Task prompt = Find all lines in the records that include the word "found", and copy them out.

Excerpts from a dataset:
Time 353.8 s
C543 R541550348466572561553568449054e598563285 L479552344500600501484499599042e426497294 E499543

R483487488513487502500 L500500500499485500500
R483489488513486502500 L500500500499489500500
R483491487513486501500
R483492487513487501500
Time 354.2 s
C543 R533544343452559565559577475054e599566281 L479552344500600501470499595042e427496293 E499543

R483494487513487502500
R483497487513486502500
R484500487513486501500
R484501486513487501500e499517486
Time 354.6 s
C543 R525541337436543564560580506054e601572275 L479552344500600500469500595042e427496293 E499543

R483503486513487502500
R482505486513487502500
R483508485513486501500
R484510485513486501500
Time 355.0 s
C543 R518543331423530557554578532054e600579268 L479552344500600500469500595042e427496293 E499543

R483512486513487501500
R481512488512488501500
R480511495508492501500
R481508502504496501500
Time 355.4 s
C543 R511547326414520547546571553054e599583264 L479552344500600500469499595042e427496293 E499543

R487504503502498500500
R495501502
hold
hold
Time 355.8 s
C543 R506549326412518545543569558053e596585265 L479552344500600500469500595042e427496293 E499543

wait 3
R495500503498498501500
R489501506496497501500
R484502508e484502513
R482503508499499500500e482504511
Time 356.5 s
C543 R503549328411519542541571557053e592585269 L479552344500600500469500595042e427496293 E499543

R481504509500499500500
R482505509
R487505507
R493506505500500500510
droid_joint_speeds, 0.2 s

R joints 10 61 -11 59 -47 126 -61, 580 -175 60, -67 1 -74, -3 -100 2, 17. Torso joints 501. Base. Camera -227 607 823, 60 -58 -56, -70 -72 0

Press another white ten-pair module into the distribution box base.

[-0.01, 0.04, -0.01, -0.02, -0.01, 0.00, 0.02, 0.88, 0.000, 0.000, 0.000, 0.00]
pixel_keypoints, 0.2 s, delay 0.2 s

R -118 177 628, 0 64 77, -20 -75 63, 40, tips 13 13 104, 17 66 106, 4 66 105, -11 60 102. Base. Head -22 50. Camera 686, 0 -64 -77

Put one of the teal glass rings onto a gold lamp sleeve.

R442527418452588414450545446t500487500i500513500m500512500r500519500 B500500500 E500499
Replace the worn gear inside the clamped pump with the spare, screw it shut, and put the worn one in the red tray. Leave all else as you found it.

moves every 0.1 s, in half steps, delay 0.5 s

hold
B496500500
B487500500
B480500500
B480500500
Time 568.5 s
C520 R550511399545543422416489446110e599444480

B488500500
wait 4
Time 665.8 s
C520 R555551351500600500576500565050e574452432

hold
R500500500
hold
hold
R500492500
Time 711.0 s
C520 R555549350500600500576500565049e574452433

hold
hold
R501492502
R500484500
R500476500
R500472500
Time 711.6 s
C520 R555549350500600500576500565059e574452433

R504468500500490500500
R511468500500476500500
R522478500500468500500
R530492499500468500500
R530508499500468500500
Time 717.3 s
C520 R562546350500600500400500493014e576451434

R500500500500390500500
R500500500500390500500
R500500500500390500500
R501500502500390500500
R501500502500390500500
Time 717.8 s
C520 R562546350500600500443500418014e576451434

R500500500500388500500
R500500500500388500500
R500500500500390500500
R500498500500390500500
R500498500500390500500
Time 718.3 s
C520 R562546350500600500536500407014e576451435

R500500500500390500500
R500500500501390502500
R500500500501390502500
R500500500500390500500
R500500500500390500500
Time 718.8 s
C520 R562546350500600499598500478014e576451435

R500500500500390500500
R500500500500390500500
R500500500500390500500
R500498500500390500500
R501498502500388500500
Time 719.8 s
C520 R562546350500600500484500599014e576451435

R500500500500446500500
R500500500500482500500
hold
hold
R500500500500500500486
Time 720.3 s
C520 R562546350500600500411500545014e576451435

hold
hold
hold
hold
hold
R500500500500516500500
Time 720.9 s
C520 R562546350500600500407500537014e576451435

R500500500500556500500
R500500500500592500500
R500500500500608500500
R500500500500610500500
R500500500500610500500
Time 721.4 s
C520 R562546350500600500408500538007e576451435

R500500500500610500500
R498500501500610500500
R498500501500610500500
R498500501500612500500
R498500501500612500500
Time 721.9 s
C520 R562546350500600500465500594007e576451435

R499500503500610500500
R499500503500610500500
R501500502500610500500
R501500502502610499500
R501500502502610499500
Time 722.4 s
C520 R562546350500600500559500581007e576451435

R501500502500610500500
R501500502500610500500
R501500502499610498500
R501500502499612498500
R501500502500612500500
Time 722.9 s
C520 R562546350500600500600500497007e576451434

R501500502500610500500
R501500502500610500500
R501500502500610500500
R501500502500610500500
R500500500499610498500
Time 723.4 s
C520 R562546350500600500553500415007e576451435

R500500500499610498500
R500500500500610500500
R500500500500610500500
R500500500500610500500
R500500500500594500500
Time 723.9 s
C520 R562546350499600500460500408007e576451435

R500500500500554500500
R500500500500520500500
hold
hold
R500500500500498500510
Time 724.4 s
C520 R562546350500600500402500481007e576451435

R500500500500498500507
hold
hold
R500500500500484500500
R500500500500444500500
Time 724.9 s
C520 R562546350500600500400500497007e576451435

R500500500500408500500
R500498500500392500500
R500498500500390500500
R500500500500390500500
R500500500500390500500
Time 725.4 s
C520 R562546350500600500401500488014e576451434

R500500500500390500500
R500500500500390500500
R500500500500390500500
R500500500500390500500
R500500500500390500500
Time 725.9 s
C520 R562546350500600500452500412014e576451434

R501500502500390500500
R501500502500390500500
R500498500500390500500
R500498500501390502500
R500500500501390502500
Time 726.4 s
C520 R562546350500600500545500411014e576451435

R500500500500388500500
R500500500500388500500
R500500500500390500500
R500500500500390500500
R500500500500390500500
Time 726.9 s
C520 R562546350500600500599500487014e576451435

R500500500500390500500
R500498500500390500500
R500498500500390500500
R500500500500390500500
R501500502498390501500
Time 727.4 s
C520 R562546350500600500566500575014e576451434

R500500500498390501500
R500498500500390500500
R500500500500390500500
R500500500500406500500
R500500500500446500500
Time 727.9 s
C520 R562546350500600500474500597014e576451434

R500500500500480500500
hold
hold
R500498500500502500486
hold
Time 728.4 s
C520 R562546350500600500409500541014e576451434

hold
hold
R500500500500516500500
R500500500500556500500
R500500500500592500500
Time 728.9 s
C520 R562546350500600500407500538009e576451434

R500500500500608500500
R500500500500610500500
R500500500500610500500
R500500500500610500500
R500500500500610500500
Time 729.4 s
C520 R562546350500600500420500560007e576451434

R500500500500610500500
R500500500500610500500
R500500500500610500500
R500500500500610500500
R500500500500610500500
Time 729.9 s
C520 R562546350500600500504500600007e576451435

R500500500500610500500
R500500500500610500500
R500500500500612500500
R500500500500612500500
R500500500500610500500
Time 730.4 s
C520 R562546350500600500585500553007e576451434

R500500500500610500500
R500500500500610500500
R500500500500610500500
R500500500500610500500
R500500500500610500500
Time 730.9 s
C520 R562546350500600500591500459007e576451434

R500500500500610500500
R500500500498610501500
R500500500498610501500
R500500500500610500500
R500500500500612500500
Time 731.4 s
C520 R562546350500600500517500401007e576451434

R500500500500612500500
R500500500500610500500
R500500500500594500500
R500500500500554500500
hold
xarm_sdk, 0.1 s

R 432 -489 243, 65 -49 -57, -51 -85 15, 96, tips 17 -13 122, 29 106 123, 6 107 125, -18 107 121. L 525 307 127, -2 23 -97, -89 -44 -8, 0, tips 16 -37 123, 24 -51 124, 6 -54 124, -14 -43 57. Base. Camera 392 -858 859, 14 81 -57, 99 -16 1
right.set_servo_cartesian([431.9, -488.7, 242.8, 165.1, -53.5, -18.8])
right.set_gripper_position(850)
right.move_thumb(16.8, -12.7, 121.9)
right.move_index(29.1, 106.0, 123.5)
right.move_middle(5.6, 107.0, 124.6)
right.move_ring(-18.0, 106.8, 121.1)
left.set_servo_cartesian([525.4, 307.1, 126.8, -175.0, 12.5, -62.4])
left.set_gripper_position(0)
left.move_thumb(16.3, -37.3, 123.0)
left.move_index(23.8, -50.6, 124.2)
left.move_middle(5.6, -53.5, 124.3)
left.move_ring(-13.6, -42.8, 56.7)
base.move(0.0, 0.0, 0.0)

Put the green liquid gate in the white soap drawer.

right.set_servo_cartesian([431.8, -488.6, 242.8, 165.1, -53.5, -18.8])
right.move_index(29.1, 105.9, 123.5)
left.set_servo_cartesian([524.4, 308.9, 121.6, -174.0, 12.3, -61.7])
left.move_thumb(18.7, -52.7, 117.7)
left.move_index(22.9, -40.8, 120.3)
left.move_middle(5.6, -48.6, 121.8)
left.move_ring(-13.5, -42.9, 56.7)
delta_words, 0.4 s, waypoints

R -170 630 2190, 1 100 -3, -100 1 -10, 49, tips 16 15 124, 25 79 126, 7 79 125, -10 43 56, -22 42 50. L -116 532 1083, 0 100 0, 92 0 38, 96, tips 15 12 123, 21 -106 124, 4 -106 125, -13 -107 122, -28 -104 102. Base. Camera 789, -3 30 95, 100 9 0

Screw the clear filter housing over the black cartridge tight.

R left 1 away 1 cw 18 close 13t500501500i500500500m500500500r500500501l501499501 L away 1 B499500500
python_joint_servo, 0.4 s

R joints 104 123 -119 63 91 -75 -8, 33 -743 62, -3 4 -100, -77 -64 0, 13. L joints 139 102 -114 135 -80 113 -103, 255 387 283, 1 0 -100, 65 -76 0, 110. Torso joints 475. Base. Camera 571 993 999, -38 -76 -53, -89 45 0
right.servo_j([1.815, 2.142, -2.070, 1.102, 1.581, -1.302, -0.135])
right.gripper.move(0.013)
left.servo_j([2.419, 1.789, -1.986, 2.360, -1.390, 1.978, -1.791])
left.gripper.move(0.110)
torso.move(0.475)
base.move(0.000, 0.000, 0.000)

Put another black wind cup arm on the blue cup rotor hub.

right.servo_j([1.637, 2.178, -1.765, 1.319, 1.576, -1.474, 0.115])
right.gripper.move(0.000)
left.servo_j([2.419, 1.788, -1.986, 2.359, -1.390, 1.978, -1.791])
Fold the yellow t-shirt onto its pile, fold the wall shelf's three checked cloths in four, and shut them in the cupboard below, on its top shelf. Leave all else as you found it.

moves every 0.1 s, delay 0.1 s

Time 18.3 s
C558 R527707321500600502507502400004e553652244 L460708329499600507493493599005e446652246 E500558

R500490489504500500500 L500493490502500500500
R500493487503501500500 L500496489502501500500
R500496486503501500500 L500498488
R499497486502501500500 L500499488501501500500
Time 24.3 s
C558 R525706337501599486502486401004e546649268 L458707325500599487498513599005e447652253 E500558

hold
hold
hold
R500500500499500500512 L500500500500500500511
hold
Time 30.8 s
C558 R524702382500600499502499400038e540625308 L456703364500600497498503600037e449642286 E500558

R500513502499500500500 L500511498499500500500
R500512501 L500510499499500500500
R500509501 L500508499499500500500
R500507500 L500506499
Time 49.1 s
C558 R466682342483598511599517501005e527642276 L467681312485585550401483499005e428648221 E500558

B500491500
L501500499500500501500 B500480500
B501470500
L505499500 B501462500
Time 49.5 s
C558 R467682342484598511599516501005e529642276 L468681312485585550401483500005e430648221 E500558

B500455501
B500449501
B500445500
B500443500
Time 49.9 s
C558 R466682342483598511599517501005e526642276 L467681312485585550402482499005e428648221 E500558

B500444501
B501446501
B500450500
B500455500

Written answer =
Replace the worn gear inside the clamped pump with the spare, screw it shut, and put the worn one in the red tray. Leave all else as you found it.
Fold the yellow t-shirt onto its pile, fold the wall shelf's three checked cloths in four, and shut them in the cupboard below, on its top shelf. Leave all else as you found it.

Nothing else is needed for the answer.